Monday, March 05, 2007

Musiq Soulchild At The Independent: Still Your B-U-D-D-Y

He came on stage twenty minutes late and twenty minutes into his set announced he would have to cut his show short to catch a plane to New York City. There were problems with the sound and with his ear monitors. He did a lot of talking and, on the hits, often just held the microphone towards the audience so they could do the work of actually singing the songs. There was a gamely performed but superfluous fifteen minute tribute to Rick James, Gerald Levert and James Brown - this from a man who in his first three albums could have filled up an entire performance with nothing but neo-soul classics. He danced some and shook hands, hugged and high fived as many of his ecstatic fans as he could reach from the stage, and he mugged for hundreds of digital cameras, cameraphones and camcorders. He did a medley of some of his hits, and full-on versions of a couple more. He actually included the biggest song from his underrated "Soul Star" album of a few years back, "Just for the Night," which he'd failed to do in his last local show at The Fillmore around the time of its release, and then led the audience in a singalong of the crazy creative title song.

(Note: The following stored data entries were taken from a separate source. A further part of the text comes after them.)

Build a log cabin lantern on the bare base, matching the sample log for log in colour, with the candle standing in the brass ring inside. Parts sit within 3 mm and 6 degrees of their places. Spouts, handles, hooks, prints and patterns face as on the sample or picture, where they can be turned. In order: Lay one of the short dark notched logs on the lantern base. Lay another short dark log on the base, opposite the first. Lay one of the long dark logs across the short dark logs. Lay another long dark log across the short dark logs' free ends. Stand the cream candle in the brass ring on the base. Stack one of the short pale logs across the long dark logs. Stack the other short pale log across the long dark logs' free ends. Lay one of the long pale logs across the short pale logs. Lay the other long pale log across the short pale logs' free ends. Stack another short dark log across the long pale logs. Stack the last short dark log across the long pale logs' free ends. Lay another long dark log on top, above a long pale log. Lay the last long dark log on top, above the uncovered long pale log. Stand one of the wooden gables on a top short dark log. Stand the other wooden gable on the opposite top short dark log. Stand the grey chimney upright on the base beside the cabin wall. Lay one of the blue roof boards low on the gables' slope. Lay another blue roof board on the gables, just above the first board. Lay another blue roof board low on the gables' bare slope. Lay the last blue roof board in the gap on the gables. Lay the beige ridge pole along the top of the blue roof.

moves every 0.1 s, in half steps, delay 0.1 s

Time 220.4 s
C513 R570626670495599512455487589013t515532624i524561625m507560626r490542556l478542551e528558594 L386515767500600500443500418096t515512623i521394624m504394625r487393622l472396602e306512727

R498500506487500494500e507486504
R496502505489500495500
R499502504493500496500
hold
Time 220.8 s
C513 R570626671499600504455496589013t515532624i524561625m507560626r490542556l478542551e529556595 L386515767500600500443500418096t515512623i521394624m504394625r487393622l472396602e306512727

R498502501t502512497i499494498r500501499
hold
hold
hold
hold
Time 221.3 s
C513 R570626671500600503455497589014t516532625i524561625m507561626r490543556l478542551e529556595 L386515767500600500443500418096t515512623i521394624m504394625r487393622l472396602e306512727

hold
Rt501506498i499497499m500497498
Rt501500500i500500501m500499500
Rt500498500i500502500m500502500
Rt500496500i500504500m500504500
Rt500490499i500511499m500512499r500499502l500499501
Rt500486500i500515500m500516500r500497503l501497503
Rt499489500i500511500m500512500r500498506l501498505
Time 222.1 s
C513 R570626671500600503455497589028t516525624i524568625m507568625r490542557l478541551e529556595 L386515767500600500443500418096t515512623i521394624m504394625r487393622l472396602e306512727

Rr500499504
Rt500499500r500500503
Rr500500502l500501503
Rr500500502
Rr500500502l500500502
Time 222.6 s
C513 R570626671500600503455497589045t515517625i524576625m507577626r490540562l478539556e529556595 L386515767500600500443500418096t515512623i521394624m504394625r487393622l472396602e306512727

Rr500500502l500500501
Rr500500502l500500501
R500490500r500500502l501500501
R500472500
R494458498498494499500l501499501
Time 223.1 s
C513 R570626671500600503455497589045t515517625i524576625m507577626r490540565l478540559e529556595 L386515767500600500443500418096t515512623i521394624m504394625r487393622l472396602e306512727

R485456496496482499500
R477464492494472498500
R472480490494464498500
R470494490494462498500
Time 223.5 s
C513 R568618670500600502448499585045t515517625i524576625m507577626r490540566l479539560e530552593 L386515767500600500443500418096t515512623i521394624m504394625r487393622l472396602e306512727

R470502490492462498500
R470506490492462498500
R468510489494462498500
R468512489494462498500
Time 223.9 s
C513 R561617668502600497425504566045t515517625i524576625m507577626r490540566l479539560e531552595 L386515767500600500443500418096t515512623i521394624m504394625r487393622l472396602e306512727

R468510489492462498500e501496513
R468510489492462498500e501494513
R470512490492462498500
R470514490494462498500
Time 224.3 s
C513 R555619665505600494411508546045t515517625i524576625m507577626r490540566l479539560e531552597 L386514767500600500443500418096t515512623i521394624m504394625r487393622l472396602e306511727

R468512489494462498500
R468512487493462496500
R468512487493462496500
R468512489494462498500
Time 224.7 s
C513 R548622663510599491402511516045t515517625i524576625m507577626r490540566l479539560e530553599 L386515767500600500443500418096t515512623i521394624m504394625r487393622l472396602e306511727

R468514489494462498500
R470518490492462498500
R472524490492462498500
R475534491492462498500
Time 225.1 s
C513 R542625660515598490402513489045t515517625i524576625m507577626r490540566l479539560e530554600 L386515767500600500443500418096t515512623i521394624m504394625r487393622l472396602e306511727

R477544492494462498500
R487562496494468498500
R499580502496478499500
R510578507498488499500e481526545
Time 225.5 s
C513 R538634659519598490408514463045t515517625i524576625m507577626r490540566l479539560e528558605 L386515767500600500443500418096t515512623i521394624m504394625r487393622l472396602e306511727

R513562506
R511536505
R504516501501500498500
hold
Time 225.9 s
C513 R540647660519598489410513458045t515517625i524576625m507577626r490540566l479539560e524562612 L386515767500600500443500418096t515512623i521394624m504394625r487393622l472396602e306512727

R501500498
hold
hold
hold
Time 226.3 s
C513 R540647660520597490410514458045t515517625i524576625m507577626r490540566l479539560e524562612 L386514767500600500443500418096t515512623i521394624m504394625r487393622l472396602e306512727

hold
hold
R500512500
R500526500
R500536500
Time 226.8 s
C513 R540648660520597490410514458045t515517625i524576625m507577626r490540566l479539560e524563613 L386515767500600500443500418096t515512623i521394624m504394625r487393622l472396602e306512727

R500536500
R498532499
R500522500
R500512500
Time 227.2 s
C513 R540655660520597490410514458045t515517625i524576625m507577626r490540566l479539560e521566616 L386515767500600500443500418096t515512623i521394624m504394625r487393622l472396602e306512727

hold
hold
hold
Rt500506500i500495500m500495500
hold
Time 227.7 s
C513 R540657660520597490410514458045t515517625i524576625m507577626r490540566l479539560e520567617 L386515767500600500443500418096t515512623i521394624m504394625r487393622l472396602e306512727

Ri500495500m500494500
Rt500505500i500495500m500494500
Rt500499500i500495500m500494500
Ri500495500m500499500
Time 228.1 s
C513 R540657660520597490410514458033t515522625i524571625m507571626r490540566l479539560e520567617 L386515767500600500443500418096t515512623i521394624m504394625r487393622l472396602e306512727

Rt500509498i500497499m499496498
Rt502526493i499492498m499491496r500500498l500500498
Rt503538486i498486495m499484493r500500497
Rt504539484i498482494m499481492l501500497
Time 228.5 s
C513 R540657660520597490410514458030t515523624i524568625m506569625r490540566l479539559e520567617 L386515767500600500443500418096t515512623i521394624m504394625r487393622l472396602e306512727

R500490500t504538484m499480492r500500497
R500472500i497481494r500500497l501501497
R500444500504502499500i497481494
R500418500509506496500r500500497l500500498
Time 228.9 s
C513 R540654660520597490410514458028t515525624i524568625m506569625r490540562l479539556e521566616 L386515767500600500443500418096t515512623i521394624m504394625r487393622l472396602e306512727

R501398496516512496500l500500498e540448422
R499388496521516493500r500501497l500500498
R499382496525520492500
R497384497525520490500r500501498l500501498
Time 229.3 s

It almost sounds like he was a disappointment. And yet...and yet...at times he sang like a reincarnated straight-up jazz singer, scatting and vocalesing his way through material that didn't realize it could be jazzified. His personality was winning and his showmanship superb. The term crowd-pleaser was invented for just such a performer as Musiq Soulchild. He teased the audience with promises of his current single, the summertime smash that is peaking in winter, the irresistible "Buddy," and even credited the inspiration for the song, the bass line from Taana Gardner's dancefloor giant, "Heartbeat."

It is in "Buddy" that the appeal of Musiq Soulchild has been distilled and finessed. He has always been our Buddy - the guy next door in love with the girl next door, hip, cool, but not too cool to be corny when it was called for, able to express the romantic dilemmas of that guy he portrays so well. Even when Musiq is trying to be a hard rock superstar (a hard on the ears metal show complete with audience dives at the Giftcenter one drizzly Valentines Day) or Vegas it up with the aforementioned tribute medley to fallen r&b stars, he remains knowable. Of course, the guy next door has rock star fantasies and, given the chance to live them out, he's gonna do it! Of course, despite the fact that he has written some of the most telling, candid, perceptive songs about modern romance of the past ten years, he doesn't want to be regarded as "soft." He's just like the guy next door, and underneath it all, still our Buddy.